17 dicembre 2010. Abbiamo appreso con profondo dolore e costernazione che il 13 dicembre è mancata Claude B. Levenson. Giornalista e scrittrice, Claude ha dedicato la sua vita e il suo lavoro alla difesa dei diritti dei popoli seguendo con particolare attenzione e sensibilità le vicende del popolo tibetano sia in Tibet sia in esilio. Sempre presente ad ogni appuntamento importante, abbiamo imparato a conoscerla e apprezzarla nel corso di questi ultimi vent’anni, dalla fondazione dell’Associazione Italia-Tibet, e i suoi libri – ricordiamo “Tibet, Storia di una Tragedia”, “Il Signore del Loto Bianco” e “Così parla il Dalai Lama” – sono stati per tutti noi fonte di ispirazione e riflessione.
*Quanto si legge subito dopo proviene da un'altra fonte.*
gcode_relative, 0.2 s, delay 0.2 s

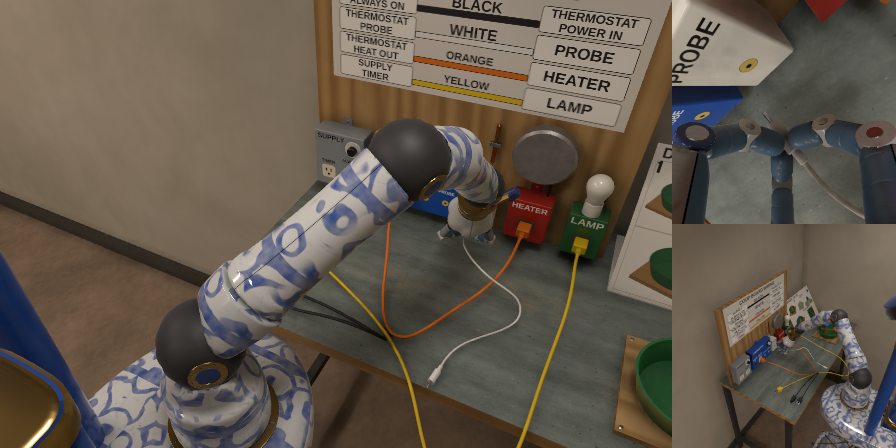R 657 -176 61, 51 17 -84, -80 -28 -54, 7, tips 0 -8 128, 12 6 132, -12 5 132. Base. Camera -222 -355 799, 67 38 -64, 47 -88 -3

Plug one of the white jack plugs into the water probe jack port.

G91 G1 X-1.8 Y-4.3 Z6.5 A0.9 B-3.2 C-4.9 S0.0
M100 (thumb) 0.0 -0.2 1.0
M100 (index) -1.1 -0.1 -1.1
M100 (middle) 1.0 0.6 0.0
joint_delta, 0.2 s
Vogliamo ricordarla attraverso le parole di Piero Verni che, in un articolo pubblicato sul suo blog, ne evoca la figura e il lavoro. Non avremmo saputo trovare parole migliori per rendere omaggio alla memoria di Claude e alla sua infaticabile opera a sostegno del popolo tibetano.
Arrivederci Claude
Mi è sempre stato difficile scrivere di una persona cara che se n’è appena andata. Nel caso di Claude Levenson, scomparsa ieri dopo una lunga malattia, lo è ancora di più perché all’amicizia e all’affetto personale si aggiunge la forte stima che provavo per lei come giornalista, scrittrice e studiosa del Tibet. In queste occasioni le parole rischiano di avere il sapore metallico della retorica, gli elogi appaiono scontati (“mors omnia solvit”) e i ricordi banali.
Eppure il dolore e il senso di vuoto che mi provoca il sapere che Claude è ormai altrove rispetto a noi, mi costringe davanti a questa tastiera a cercare di dire qualcosa su questa donna d’eccezione. Su questa giornalista acuta e preparata. Su questa scrittrice coinvolgente. Su questa grande amica del popolo tibetano.
Mi pare che la conobbi in uno dei primi convegni internazionali a favore del Tibet, quando i sostenitori di questa causa erano pochi e tra loro gli intellettuali si contavano sulle dite di una mano. Credo si trattasse della Conferenza organizzata dalla leader del movimento tedesco Petra Kelly al Parlamento di Bonn nel 1987 o giù di lì. Mi colpirono immediatamente la sua freschezza, il suo acume, la sua preparazione e la sua umanità. Insieme a lei c’era il suo compagno di sempre, l’inseparabile Jean Claude (giornalista anche lui), con il quale hanno formato una adorabile coppia unita nell’amore, nel lavoro e nell’impegno politico. Prima di avere il privilegio di diventarne amico, avevo incontrato Claude Levenson nelle pagine del suo libro “Le Seigneur du Lotus blanc”, un po’ storia del Tibet un po’ biografia del Dalai Lama. All’epoca stavo scrivendo la mia biografia autorizzata del Dalai Lama e il testo di Claude fu per me una preziosa fonte di ispirazione e documentazione.
Da quella remota fine degli anni ’80 dello scorso secolo, sono rimasto in contatto continuo con Claude e Jean Claude. Ci si incontrava più o meno regolarmente in occasione dei principali appuntamenti e convegni pro Tibet. L’ultima volta fu meno di due anni or sono nell’incantata cornice della città bretone di Nantes. Sapendo che vivo per buona parte dell’anno in Bretagna, Claude mi aveva invitato a partecipare ad una conferenza che avrebbe tenuto appunto nell’antica capitale del regno di Bretagna. Quella sera le sue parole furono come al solito stimolanti e la sua analisi politica della situazione tibetana lucida e disincantata. Al termine dell’incontro lei, Jean Claude ed io ci regalammo una lunga passeggiata nell’incomparabile centro storico di Nantes. Dalla vicina costa atlantica arrivava un vento teso e freddo che rendeva l’aria di una purezza inebriante. Una delle ultime immagini di Claude che conservo nella memoria è il suo sguardo penetrante contro un terso cielo notturno in cui si rincorrevano gruppi di nuvole color della neve. Alle sue spalle il profilo elegante e austero delle mura del Castello dei Duchi di Bretagna.
Dopo di allora non l’ho più vista. Avremmo dovuto incontrarci a Parigi nel novembre dello scorso anno ma io non riuscii ad andare. Poi si ammalò e ieri ha lasciato il corpo. I nostri amici tibetani ritengono che adesso il suo continuum mentale sia nel Pardo, lo stato intermedio tra la morte e la successiva rinascita. Io francamente non so.
Comunque, arrivederci carissima Claude e, dal profondo del cuore, grazie per tutto quello che ci hai regalato.